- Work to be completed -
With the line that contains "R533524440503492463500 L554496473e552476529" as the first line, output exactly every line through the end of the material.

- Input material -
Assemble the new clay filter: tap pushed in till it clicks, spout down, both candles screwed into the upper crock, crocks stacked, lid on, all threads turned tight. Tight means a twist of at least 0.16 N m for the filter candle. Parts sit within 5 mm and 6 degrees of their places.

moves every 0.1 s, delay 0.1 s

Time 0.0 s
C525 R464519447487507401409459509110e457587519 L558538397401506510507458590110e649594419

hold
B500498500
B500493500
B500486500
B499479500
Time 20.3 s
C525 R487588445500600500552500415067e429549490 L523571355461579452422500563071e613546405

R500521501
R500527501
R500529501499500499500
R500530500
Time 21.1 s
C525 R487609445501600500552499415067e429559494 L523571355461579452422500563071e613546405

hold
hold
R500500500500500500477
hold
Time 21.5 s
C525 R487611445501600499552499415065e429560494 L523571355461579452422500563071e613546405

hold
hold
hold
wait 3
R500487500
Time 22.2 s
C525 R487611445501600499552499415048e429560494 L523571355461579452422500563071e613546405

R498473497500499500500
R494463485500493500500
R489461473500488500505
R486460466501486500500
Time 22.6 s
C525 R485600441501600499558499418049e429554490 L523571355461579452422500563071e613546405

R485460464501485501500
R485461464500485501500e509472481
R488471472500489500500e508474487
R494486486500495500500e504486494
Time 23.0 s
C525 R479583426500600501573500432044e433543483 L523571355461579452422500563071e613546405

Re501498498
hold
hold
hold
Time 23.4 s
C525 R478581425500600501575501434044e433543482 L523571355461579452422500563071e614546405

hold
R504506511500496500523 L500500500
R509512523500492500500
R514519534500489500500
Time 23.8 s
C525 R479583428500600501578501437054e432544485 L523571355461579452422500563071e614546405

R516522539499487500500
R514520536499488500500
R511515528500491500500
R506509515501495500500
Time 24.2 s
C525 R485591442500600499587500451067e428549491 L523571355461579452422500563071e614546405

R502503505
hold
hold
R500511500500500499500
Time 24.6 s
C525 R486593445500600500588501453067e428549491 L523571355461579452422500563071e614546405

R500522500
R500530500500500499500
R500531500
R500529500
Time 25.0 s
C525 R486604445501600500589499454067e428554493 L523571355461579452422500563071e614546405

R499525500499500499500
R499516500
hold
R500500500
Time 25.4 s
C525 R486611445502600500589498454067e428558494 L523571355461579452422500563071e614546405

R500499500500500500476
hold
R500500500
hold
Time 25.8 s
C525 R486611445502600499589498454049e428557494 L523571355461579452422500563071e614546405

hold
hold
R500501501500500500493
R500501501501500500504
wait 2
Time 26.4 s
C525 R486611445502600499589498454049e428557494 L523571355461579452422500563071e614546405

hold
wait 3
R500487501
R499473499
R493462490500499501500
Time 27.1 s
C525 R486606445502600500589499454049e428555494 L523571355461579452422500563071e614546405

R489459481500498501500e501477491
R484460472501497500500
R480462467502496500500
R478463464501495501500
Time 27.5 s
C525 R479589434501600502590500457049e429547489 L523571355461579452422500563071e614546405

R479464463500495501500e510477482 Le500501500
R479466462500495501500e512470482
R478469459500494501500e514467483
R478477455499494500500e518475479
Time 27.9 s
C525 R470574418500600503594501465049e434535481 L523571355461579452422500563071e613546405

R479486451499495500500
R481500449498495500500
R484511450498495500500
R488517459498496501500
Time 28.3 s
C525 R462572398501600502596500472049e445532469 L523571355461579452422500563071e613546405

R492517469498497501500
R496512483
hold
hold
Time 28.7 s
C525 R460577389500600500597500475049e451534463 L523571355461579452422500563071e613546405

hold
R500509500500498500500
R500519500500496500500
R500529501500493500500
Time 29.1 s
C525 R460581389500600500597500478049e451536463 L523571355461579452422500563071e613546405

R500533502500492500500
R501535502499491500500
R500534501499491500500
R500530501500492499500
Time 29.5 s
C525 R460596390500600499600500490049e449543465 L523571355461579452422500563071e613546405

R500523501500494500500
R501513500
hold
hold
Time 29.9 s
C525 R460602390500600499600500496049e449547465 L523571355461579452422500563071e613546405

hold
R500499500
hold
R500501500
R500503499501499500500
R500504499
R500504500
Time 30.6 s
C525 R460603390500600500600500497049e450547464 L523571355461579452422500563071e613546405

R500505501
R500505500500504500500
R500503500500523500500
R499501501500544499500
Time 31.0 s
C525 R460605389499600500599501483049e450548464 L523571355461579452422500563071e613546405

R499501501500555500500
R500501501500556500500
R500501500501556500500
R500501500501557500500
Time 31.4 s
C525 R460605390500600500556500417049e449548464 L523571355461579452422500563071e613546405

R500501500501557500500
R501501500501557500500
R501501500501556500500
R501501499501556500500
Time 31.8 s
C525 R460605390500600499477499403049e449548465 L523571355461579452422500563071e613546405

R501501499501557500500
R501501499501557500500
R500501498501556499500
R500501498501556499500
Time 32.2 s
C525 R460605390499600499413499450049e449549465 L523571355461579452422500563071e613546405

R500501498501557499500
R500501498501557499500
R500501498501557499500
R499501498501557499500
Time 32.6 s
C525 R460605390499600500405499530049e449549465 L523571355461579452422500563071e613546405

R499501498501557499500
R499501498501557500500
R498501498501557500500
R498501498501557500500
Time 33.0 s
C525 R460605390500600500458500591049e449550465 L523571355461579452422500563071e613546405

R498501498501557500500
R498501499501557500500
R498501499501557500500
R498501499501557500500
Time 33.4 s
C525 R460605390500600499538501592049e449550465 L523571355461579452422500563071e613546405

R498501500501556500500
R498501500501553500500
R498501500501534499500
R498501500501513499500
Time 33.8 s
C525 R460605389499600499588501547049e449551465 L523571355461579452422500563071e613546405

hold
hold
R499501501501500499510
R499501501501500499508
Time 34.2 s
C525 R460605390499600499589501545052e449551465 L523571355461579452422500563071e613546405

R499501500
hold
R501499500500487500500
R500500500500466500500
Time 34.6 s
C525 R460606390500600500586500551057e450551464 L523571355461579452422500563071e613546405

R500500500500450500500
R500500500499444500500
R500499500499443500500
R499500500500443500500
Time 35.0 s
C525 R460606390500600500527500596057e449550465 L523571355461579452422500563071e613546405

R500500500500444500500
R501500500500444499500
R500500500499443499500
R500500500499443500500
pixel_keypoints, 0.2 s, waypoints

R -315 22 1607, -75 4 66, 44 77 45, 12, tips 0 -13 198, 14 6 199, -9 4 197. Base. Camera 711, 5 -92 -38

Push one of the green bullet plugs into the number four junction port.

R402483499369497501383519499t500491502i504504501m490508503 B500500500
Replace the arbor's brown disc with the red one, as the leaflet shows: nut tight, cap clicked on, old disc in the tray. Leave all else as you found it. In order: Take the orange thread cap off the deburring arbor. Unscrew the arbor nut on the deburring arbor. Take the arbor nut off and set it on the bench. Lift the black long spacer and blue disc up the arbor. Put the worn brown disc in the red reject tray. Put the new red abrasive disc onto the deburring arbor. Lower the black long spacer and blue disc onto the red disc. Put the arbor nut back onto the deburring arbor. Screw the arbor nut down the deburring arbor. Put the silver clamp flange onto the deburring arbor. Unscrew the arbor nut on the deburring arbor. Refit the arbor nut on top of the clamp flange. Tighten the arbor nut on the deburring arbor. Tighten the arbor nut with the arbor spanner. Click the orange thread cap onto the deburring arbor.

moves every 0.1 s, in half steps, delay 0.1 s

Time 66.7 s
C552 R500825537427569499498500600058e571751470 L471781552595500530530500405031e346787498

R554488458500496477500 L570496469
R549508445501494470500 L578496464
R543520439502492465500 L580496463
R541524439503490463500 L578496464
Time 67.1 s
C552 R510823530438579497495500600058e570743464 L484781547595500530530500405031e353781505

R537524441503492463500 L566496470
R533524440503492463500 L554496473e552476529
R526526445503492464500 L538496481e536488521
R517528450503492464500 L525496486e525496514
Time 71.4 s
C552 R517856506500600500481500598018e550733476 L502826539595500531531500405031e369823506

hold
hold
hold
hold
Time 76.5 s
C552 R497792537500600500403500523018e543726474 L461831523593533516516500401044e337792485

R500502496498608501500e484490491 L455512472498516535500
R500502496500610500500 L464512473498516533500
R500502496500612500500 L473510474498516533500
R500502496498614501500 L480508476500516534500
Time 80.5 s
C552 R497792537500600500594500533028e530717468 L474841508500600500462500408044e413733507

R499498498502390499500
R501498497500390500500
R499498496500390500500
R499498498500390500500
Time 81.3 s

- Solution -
R533524440503492463500 L554496473e552476529
R526526445503492464500 L538496481e536488521
R517528450503492464500 L525496486e525496514
Time 71.4 s
C552 R517856506500600500481500598018e550733476 L502826539595500531531500405031e369823506

hold
hold
hold
hold
Time 76.5 s
C552 R497792537500600500403500523018e543726474 L461831523593533516516500401044e337792485

R500502496498608501500e484490491 L455512472498516535500
R500502496500610500500 L464512473498516533500
R500502496500612500500 L473510474498516533500
R500502496498614501500 L480508476500516534500
Time 80.5 s
C552 R497792537500600500594500533028e530717468 L474841508500600500462500408044e413733507

R499498498502390499500
R501498497500390500500
R499498496500390500500
R499498498500390500500
Time 81.3 s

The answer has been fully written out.